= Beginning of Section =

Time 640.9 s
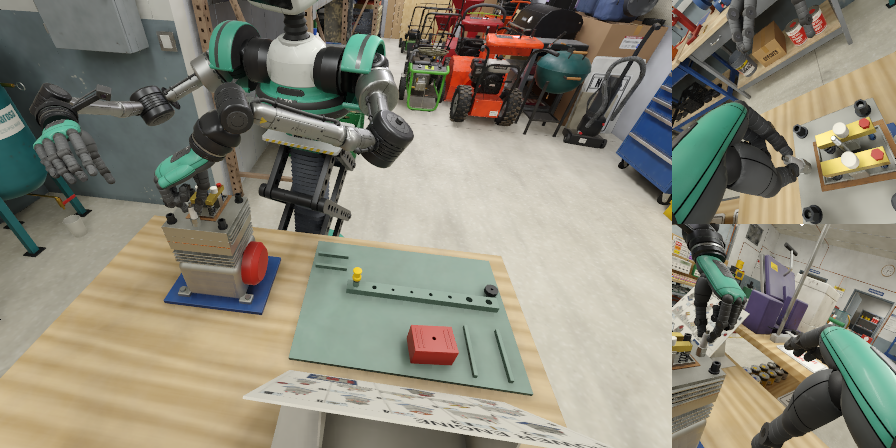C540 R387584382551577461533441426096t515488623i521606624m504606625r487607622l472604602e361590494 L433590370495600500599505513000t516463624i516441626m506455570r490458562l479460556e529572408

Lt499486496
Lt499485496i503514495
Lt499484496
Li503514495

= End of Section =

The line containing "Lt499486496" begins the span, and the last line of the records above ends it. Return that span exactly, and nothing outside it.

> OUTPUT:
Lt499486496
Lt499485496i503514495
Lt499484496
Li503514495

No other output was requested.